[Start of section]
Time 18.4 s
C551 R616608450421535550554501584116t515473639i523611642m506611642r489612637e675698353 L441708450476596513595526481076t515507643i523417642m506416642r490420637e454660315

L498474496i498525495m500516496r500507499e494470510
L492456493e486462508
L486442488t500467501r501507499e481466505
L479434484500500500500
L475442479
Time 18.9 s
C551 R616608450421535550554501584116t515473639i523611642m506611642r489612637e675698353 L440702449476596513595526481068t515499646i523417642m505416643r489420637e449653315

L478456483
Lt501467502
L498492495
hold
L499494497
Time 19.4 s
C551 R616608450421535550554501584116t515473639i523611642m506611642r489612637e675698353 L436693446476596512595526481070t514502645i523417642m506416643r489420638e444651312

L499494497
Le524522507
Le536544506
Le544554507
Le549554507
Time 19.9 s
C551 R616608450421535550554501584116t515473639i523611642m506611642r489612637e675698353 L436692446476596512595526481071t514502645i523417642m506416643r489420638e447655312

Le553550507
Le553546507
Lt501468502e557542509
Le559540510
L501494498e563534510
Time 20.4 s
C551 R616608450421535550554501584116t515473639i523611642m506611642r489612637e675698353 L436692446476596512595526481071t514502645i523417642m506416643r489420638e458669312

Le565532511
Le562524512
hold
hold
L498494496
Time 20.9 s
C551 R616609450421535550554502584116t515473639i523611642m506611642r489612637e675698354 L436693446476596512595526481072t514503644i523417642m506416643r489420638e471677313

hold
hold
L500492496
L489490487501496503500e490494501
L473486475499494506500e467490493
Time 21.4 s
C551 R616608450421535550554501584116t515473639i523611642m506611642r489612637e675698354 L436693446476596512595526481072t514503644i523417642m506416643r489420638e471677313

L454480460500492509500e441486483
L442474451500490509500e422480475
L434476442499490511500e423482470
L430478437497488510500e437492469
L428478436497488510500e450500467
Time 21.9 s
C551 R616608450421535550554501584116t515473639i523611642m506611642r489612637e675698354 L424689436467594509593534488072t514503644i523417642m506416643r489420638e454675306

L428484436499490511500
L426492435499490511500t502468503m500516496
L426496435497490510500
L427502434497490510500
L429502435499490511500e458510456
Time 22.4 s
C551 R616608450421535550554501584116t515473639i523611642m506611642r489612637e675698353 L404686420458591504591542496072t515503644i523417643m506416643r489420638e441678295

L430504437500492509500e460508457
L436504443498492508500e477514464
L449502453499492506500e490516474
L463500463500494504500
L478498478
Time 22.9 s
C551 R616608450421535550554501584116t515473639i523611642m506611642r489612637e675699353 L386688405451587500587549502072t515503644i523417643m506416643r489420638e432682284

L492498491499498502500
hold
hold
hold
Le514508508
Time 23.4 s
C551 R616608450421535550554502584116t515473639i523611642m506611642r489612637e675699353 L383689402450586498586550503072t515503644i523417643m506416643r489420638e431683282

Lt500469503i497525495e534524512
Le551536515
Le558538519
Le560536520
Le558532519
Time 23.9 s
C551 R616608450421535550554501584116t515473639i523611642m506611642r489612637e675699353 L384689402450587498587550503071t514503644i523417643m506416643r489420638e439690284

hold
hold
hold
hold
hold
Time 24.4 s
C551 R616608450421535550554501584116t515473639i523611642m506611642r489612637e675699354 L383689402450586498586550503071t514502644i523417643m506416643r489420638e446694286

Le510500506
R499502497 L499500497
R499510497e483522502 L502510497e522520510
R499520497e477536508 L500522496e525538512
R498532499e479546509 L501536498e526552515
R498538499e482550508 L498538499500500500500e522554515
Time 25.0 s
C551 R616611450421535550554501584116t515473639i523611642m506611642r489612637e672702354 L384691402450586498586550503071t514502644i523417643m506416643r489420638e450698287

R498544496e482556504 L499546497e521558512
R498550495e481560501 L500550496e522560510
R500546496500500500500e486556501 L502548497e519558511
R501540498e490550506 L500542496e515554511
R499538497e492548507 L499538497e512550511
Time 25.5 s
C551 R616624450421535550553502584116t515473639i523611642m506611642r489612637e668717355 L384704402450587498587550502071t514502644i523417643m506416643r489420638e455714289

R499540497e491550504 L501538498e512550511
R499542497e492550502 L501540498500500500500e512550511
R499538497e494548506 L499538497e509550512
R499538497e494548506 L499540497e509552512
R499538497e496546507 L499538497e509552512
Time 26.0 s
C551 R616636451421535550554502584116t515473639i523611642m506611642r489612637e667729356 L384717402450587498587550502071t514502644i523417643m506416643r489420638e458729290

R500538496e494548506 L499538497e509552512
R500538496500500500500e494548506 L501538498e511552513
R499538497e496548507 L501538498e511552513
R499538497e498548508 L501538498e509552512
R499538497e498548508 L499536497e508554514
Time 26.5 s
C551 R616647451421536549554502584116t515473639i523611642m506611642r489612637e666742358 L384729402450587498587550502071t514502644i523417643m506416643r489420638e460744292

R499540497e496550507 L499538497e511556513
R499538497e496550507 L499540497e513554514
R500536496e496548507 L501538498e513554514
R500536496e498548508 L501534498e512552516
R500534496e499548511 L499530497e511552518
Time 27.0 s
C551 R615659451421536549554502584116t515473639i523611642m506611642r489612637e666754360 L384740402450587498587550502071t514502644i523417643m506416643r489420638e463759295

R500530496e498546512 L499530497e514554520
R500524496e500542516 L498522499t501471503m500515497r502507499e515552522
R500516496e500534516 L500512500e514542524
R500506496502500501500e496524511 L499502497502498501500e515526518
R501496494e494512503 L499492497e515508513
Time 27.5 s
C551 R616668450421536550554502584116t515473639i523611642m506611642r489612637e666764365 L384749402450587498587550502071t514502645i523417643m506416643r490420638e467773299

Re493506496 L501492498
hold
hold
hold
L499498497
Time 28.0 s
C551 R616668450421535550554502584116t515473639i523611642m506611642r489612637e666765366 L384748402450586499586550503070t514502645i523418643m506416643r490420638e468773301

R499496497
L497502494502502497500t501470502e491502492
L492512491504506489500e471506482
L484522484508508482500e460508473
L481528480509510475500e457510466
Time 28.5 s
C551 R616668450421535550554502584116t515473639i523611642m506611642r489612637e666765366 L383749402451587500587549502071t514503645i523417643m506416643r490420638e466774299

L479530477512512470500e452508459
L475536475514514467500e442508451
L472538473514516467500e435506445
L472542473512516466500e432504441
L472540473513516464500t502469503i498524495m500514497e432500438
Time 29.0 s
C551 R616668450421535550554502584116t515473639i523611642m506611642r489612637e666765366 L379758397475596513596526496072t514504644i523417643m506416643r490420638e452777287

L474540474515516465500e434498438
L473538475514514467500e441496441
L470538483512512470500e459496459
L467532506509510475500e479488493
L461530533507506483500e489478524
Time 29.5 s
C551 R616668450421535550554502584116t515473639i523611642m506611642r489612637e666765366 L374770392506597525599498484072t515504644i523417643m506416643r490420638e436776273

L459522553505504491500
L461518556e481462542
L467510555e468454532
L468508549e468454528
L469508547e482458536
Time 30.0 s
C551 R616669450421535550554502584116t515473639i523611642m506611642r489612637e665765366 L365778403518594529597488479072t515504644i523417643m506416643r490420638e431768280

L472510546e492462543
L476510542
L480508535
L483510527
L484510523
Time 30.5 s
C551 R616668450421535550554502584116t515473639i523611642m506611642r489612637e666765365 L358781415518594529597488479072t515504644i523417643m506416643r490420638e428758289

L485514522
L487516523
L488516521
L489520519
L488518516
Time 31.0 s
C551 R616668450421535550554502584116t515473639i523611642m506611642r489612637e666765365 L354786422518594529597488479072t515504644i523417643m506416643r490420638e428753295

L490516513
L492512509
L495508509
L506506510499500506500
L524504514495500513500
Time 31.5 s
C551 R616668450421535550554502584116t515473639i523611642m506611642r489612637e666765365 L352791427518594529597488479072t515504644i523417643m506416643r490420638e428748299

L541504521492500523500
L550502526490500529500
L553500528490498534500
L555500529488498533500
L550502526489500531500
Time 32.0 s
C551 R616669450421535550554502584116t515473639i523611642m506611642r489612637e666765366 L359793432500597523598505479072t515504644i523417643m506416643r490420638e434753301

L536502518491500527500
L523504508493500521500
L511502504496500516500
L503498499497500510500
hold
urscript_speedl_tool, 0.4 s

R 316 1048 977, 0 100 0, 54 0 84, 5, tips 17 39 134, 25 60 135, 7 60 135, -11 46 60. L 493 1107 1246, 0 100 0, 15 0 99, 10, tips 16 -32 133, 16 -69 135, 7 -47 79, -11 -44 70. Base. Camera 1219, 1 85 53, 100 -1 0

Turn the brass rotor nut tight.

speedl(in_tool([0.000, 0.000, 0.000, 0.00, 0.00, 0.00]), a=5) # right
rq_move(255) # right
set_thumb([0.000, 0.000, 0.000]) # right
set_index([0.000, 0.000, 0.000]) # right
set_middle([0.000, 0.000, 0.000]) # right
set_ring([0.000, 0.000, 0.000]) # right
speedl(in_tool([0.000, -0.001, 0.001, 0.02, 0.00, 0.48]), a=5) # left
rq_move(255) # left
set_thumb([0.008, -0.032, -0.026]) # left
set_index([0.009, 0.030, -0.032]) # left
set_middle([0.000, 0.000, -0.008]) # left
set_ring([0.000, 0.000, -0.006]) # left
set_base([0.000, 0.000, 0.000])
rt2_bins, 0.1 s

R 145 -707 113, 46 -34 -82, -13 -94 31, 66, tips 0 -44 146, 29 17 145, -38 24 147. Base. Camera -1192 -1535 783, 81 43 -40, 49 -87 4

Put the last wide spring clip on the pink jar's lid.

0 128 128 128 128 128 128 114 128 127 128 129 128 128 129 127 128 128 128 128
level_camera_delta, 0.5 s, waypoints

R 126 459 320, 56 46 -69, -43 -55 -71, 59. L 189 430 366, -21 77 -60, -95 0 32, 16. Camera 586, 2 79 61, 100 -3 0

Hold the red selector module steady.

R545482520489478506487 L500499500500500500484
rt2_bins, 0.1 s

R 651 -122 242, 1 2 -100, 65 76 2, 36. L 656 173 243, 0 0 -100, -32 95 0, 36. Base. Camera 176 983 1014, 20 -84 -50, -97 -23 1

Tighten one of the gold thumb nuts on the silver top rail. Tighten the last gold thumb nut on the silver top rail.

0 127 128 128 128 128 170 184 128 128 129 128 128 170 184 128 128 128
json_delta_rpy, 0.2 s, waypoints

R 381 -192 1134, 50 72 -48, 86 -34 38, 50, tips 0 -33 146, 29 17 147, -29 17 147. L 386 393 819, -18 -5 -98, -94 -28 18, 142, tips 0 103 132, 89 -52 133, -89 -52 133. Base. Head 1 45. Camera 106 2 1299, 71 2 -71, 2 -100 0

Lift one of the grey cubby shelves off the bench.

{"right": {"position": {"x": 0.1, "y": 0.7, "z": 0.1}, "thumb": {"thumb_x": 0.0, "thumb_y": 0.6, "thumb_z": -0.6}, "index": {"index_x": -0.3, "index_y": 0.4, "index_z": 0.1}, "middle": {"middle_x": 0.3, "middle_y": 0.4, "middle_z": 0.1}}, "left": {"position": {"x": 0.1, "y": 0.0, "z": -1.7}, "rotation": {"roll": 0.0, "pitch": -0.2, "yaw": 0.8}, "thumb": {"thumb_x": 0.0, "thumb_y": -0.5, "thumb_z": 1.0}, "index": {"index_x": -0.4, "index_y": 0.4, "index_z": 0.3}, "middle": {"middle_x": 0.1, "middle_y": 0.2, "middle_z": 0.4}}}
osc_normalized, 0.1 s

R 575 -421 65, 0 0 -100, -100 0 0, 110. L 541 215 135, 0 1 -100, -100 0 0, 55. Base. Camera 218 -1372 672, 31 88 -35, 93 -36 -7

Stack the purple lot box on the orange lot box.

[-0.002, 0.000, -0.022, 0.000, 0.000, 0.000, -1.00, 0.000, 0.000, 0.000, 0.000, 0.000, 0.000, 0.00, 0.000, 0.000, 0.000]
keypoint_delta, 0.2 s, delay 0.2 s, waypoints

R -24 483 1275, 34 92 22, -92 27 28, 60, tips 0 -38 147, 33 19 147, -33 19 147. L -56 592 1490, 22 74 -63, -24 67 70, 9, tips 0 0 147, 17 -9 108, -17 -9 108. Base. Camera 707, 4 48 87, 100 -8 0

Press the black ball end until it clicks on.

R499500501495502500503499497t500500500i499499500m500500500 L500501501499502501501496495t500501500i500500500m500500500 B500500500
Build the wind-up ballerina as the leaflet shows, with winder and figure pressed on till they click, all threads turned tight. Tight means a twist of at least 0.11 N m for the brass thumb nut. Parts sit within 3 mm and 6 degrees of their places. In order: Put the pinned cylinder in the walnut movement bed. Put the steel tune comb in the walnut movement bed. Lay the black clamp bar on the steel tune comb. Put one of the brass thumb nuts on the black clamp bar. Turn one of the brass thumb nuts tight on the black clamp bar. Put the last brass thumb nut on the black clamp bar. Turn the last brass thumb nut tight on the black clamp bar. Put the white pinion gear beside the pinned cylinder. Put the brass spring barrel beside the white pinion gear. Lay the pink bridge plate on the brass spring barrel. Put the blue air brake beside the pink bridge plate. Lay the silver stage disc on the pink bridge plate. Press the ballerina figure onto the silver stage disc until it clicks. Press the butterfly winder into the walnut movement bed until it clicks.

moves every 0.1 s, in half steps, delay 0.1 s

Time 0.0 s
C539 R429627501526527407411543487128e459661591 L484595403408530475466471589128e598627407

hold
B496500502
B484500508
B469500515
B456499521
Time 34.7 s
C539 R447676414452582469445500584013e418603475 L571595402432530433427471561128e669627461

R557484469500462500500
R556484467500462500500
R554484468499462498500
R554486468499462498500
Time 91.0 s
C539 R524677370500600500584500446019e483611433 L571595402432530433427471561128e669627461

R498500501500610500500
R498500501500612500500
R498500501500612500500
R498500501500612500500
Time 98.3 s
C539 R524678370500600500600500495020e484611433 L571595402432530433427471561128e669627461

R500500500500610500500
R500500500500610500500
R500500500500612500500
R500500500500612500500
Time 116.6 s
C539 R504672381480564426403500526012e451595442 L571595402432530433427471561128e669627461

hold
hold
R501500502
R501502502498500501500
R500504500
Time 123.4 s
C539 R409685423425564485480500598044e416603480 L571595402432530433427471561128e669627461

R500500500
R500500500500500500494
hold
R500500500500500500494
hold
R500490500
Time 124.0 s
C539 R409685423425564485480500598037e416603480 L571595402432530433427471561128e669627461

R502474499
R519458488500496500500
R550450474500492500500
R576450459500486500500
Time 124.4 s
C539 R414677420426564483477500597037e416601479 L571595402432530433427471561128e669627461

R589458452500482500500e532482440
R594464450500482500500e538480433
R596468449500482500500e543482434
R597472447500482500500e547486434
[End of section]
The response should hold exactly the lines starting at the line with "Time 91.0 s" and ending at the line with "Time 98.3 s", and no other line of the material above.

Time 91.0 s
C539 R524677370500600500584500446019e483611433 L571595402432530433427471561128e669627461

R498500501500610500500
R498500501500612500500
R498500501500612500500
R498500501500612500500
Time 98.3 s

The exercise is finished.